Roberto De Monticelli ricordato al Goldoni di Bagnacavallo. Serata organizzata da Accademia Perduta\Romagna Teatro

Il critico e scrittore Roberto De Monticelli

(di Andrea Bisicchia) L’idea di ricordare il grande critico Roberto De Monticelli (Firenze, 1919 – Milano, 16 febbraio 1987), non è venuta a un teatro milanese, bensì a un teatro romagnolo, il Goldoni di Bagnacavallo, che il 13 maggio, nel Ridotto, gli dedicherà una serata dal titolo: “Il sentimento della parola”.
L’occasione è data da una donazione, composta di un migliaio di libri della Biblioteca di De Monticelli, a “La bottega dello sguardo”, guidata da Renata Molinari, figura storica del teatro milanese, non solo per essere stata collaboratrice editoriale di Franco Quadri, ma per aver insegnato alla Scuola Paolo Grassi.
Cosa vuol dire: il sentimento della parola? Vuol dire che ogni recensione o saggio critico, che De Monticelli scriveva per il “Corriere della “Sera”, erano costruiti sulla ricerca spasmodica della parola, non quella che si fa carne di Testori, ma quella che si fa memoria di qualcosa che il critico ha visto e che ha immortalato sulle pagine del quotidiano. Le recensioni di De Monticelli furono raccolte in quattro volumi, editi da Bulzoni, che costituiscono un prezioso patrimonio teatrale e culturale, direi unico. Per molti, De Monticelli era un maestro, non solo di scrittura, ma anche di etica professionale, di disciplina. Diceva sempre che il lavoro del critico non lo si può improvvisare, perché fondato sul rigore, sulla severità, prima nei confronti di se stesso e poi di chi si andava a giudicare. Egli meditava a lungo sulla parola, persino sull’uso di un aggettivo, oltre che sul ritmo della frase.

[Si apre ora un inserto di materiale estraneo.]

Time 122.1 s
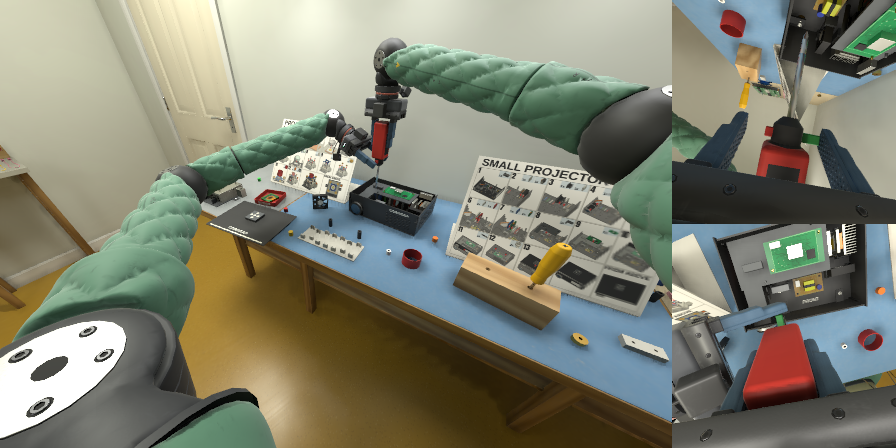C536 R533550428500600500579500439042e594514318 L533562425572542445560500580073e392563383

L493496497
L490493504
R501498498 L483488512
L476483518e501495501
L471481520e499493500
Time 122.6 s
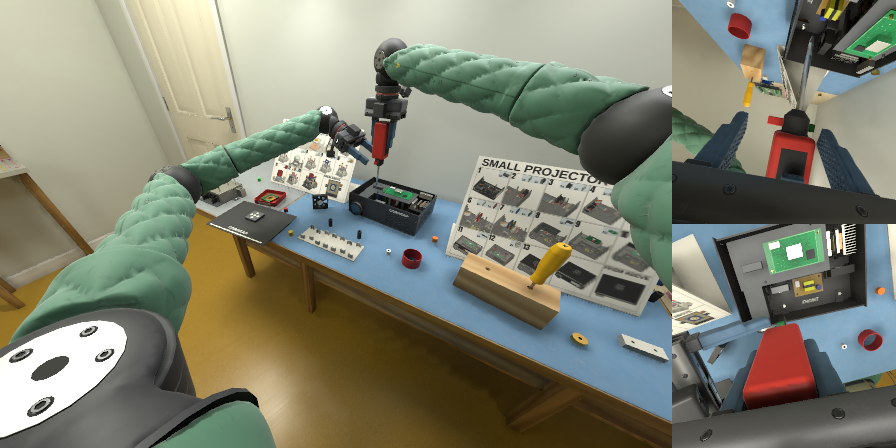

Era contrario a ogni forma di improvvisazione, non amava il teatro degli avventurieri, quelli che Strehler chiamava i “sicofanti della scena”, e neanche quello dei “teorizzatori”. Per lui gli spettacoli dovevano “essere scritti” sul palcoscenico. Si diceva che non amasse la sperimentazione, le fatue avanguardie, non era vero. Le cose che non amava erano il pressappochismo, l’assenza di logica scenica, l’uso sconsiderato della parola, spesso, a suo dire, incomprensibile, perché sostituita col gesto. La “ricerca” doveva avere un senso, un valore artistico, anzi, quando li trovava, li esaltava. Qualche collega gli riconosceva un “metodo”, persino Franco Quadri ha confidato, più volte, di essere stato, da giovane, un accanito lettore delle recensioni di De Monticelli, anche se, dopo, per motivi generazionali, fece altre scelte, riconoscendogli sempre la capacità di “rappresentare”, sulla pagina, ciò che aveva visto.
Anche Giovanni Raboni che lo sostituì, dopo il decesso, ammise che bisognava partire dalla” Lezione” di De Monticelli, dal modo con cui utilizzava la parola, anche quella che non veniva formulata sulla scena. La sua era una scrittura che tendeva al saggio critico, che egli andava precisando nei suoi lunghissimi articoli sulla “terza pagina”, dove riusciva a teorizzare su tutto: sulla regia, sull’attore, sulle modalità rappresentative, persino sulle nuove figure, come i manager, che si affacciavano sulla scena, che accettava con un certo pessimismo, o, ancora, sui concetti di consenso e di dissenso.
Accademia Perduta\Romagna teatri ha affidato a Roberta Arcelloni e a Guido De Monticelli, regista e figlio del critico, l’organizzazione della serata, durante la quale Guido leggerà: “Milano in quelle notti: dal Luna Park del Nost Milan a quello dell’Opera da Tre Soldi”, “L’attore, una ricerca di identità” e “Il grande scandalo del giornalismo”.